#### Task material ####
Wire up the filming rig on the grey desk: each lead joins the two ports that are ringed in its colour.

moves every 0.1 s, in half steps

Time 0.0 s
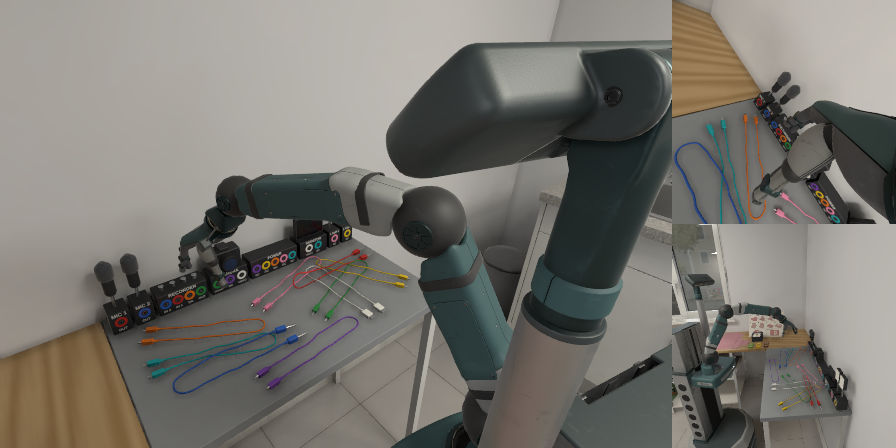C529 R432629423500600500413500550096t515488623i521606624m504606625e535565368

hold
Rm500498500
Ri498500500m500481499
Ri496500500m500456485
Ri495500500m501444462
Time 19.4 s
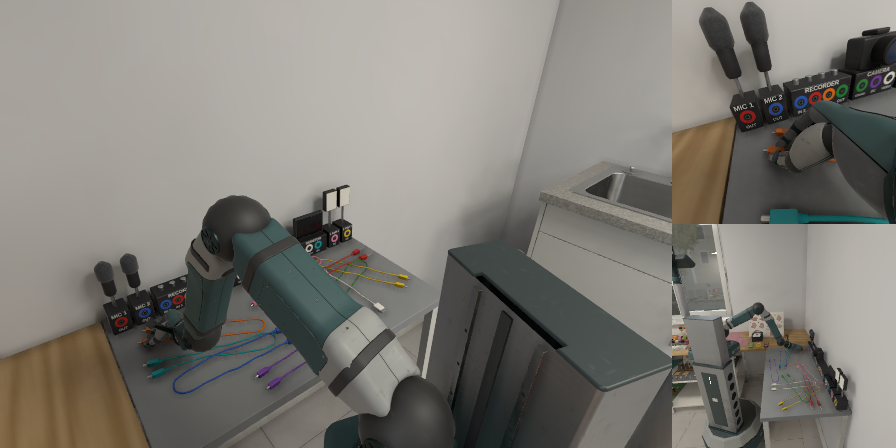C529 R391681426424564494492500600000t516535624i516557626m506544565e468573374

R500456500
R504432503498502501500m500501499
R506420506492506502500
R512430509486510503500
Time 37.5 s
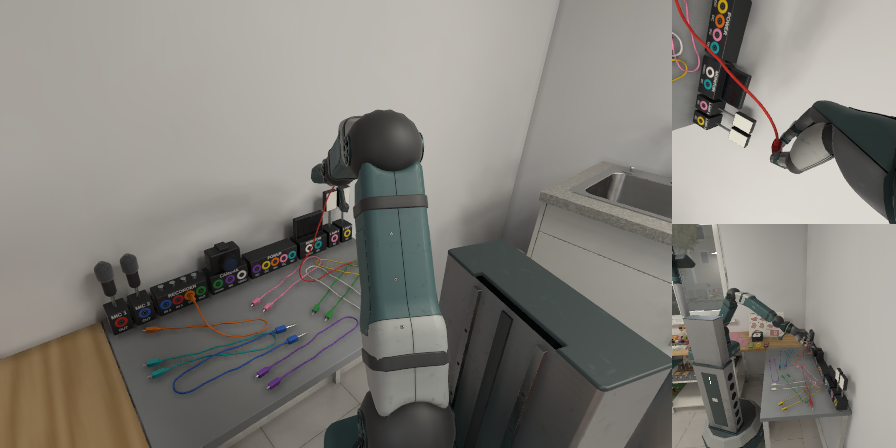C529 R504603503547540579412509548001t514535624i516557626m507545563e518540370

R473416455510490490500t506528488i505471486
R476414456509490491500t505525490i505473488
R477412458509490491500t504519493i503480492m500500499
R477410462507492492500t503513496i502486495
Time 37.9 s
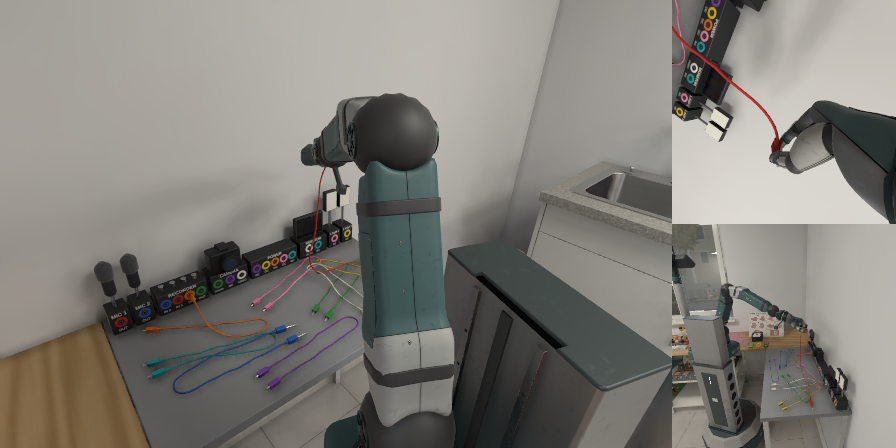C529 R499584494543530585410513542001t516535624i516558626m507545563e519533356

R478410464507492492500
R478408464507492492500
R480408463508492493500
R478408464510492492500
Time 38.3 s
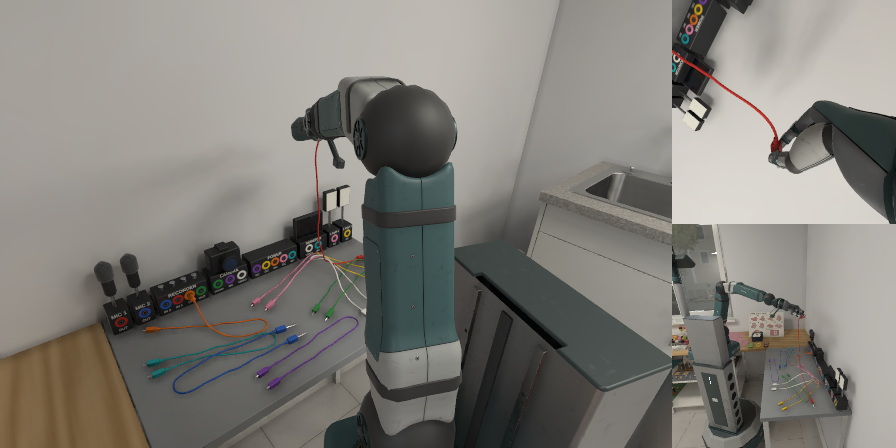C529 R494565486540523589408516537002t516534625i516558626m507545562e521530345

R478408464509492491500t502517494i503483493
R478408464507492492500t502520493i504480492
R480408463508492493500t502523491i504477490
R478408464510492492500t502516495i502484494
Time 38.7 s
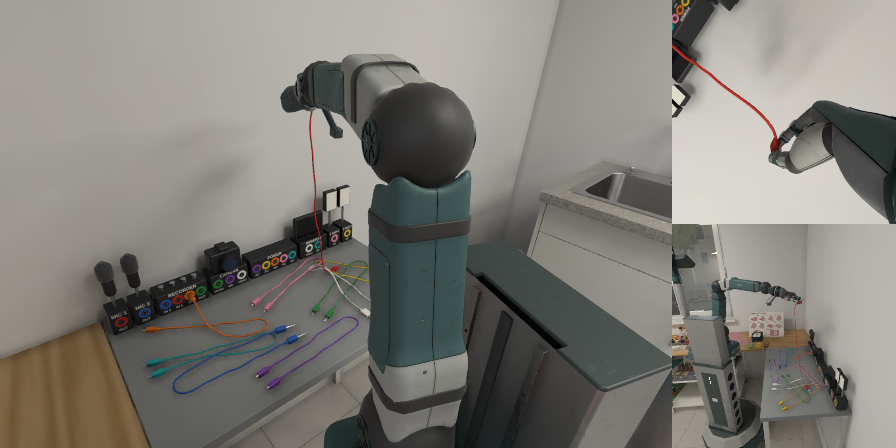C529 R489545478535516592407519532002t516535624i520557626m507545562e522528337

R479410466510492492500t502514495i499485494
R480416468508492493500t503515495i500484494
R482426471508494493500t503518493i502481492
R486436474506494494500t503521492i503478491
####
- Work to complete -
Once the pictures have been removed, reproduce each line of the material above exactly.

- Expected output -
Wire up the filming rig on the grey desk: each lead joins the two ports that are ringed in its colour.

moves every 0.1 s, in half steps

Time 0.0 s
C529 R432629423500600500413500550096t515488623i521606624m504606625e535565368

hold
Rm500498500
Ri498500500m500481499
Ri496500500m500456485
Ri495500500m501444462
Time 19.4 s
C529 R391681426424564494492500600000t516535624i516557626m506544565e468573374

R500456500
R504432503498502501500m500501499
R506420506492506502500
R512430509486510503500
Time 37.5 s
C529 R504603503547540579412509548001t514535624i516557626m507545563e518540370

R473416455510490490500t506528488i505471486
R476414456509490491500t505525490i505473488
R477412458509490491500t504519493i503480492m500500499
R477410462507492492500t503513496i502486495
Time 37.9 s
C529 R499584494543530585410513542001t516535624i516558626m507545563e519533356

R478410464507492492500
R478408464507492492500
R480408463508492493500
R478408464510492492500
Time 38.3 s
C529 R494565486540523589408516537002t516534625i516558626m507545562e521530345

R478408464509492491500t502517494i503483493
R478408464507492492500t502520493i504480492
R480408463508492493500t502523491i504477490
R478408464510492492500t502516495i502484494
Time 38.7 s
C529 R489545478535516592407519532002t516535624i520557626m507545562e522528337

R479410466510492492500t502514495i499485494
R480416468508492493500t503515495i500484494
R482426471508494493500t503518493i502481492
R486436474506494494500t503521492i503478491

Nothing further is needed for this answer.